Willson had a Norman Rockwell youth. His parents were conservative, Republican, small town, ultra Christian people.
Willson captioned a picture of his snow-suited self this way: "As a two-year-old in Geneva, New York, in the 1940s I loved to play in the snow, no matter how deep or cold. I didn't want to be penned up in that damned crib."
Blurbs for his book were written by Noam Chomsky, Ed Asner, Martin Sheen and Kris Kristofferson. Daniel Ellsberg did the Introduction. Statements about Willson inside the book were written by Cindy Sheehan, Roy Bourgeois (founder School of Americas Watch), Charlie Liteky (Nam vet Medal of Honor Recipient), Cynthia McKinney, radio personality and former priest Blasé Bonpane and historian Staughton Lynd.
There aren't many people who've been in a sit-in/fast on the Capitol steps (Veterans Fast for Life). Most memoirs don't have chapter notes, an index and a recommended reading list. Few authors have been to Argentina, Brazil, Columbia, Cuba, Ecuador, El Salvador, the Gaza Strip, Haiti, Iraq, Israel, Mexico, Nicaragua, Palestine, and Panama.
In Vietnam, Willson went on ground missions to assess air strikes effectiveness. In hamlets and villages he saw unarmed, noncombatant dead or mangled women, children, babies and old people. The too common collateral damage. What he saw sickened and changed him.

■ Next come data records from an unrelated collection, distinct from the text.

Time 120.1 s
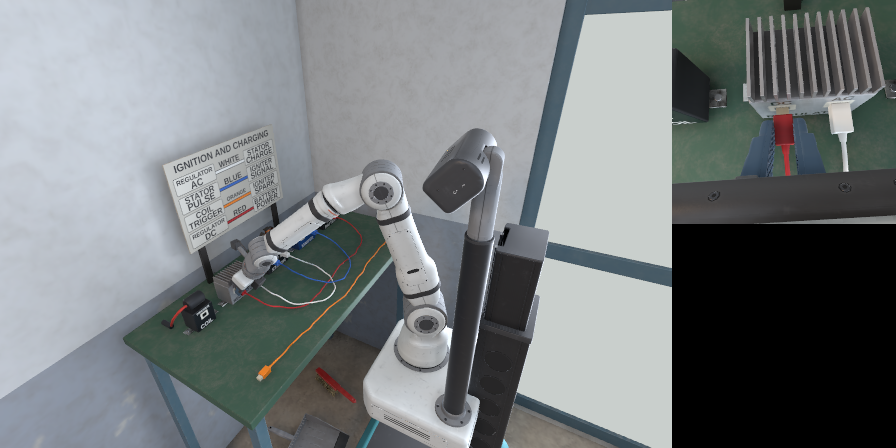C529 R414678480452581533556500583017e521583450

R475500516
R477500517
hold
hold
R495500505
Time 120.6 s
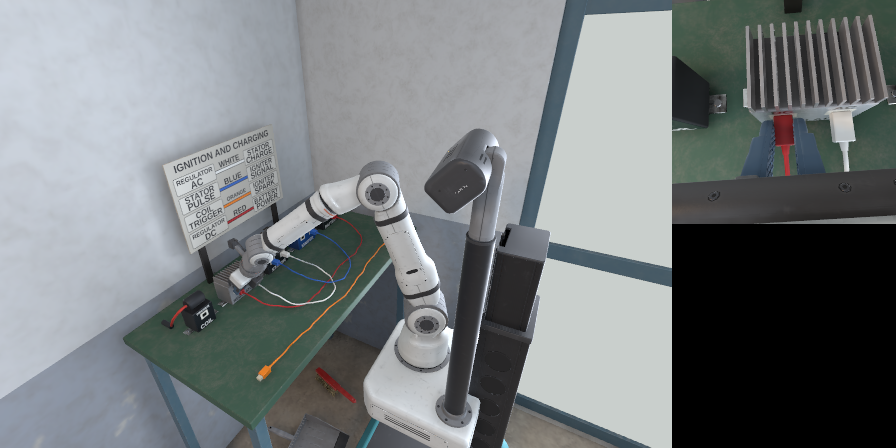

While stationed in D.C., and later working there as a civilian, he saw the system's flaws and inequities. How hard it is to make positive changes. Carefully researching history, politics and capitalism showed him realities beyond formal education's indoctrination.
Trips to Central and South America showed him bloody realities nightly news and daily papers didn't cover. Going to Cuba, Israel, the Gaza strip and Nicaragua showed him the real American way of life, the consequences of much US aid and covert intervention. Watching Daniel Ortega go from true revolutionary to conventional corrupt politician was a disillusioning shock.
Willson has also seen hope glimmering: Horizontialism (". . . A method of people relating to one another in direct democracy while discovering a new creative force that links with other social movements.")
The real revolution is ". . . a soul and an ecological consciousness that totally grasps that all life is part of one evolving universe." He says "I do not like to think about what may happen if we are unable to take a leap of consciousness."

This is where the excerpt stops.